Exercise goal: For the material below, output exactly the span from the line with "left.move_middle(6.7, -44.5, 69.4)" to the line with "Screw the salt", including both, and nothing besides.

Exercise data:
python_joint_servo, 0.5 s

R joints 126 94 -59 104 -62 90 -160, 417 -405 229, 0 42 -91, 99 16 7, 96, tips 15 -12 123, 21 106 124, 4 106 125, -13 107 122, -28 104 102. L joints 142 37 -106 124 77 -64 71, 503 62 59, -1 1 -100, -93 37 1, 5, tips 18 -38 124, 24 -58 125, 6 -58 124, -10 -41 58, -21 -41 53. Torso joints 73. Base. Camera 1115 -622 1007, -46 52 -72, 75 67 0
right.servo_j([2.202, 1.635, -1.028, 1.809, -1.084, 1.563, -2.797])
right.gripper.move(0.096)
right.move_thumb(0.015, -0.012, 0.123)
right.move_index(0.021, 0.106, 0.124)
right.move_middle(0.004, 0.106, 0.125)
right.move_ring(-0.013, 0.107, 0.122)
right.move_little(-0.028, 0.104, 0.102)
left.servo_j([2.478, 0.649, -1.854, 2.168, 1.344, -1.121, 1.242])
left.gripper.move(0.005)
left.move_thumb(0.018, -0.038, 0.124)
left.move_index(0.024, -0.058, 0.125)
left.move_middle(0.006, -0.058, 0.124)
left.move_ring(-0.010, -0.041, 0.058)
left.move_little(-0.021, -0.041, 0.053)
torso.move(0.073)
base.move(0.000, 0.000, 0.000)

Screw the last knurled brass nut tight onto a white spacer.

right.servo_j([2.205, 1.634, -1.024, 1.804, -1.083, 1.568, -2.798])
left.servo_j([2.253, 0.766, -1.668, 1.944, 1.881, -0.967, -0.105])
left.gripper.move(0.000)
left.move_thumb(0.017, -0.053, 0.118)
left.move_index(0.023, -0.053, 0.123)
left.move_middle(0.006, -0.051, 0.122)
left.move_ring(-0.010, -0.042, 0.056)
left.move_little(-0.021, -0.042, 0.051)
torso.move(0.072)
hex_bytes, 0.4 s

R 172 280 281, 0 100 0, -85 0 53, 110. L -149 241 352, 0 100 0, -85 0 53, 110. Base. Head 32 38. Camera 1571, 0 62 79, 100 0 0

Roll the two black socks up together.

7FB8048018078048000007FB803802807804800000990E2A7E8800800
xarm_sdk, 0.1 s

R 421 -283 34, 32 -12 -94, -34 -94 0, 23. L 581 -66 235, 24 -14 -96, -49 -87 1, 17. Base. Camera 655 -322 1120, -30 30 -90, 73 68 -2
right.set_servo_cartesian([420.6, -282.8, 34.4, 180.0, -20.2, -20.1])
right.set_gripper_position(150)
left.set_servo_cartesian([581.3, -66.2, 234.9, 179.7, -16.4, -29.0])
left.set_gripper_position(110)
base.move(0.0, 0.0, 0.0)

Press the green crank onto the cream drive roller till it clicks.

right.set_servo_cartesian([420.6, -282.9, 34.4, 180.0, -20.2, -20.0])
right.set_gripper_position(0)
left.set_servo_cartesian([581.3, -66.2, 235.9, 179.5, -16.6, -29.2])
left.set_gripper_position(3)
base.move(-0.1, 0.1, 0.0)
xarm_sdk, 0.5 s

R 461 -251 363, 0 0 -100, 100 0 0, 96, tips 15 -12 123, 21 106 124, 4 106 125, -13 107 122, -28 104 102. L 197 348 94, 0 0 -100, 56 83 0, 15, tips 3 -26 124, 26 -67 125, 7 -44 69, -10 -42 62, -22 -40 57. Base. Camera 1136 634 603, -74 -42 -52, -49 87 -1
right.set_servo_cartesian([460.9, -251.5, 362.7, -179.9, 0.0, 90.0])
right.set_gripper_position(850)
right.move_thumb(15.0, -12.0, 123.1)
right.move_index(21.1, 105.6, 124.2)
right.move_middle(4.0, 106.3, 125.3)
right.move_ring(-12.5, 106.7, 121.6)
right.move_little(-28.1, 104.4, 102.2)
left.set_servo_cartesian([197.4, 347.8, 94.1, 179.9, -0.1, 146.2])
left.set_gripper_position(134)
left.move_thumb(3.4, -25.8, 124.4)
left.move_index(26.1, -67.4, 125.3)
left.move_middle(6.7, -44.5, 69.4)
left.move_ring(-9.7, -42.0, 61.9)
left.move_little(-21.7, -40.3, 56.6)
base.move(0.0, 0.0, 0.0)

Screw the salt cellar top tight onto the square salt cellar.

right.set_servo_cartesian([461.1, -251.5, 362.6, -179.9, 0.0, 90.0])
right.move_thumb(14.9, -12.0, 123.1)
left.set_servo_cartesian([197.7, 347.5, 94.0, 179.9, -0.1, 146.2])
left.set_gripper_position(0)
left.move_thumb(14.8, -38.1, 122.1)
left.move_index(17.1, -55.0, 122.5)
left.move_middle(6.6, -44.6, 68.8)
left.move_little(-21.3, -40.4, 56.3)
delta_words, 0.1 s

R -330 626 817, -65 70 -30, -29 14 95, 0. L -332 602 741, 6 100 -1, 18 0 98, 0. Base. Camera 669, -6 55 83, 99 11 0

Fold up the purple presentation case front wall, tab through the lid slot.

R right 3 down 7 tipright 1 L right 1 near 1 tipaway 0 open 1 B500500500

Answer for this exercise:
left.move_middle(6.7, -44.5, 69.4)
left.move_ring(-9.7, -42.0, 61.9)
left.move_little(-21.7, -40.3, 56.6)
base.move(0.0, 0.0, 0.0)

Screw the salt cellar top tight onto the square salt cellar.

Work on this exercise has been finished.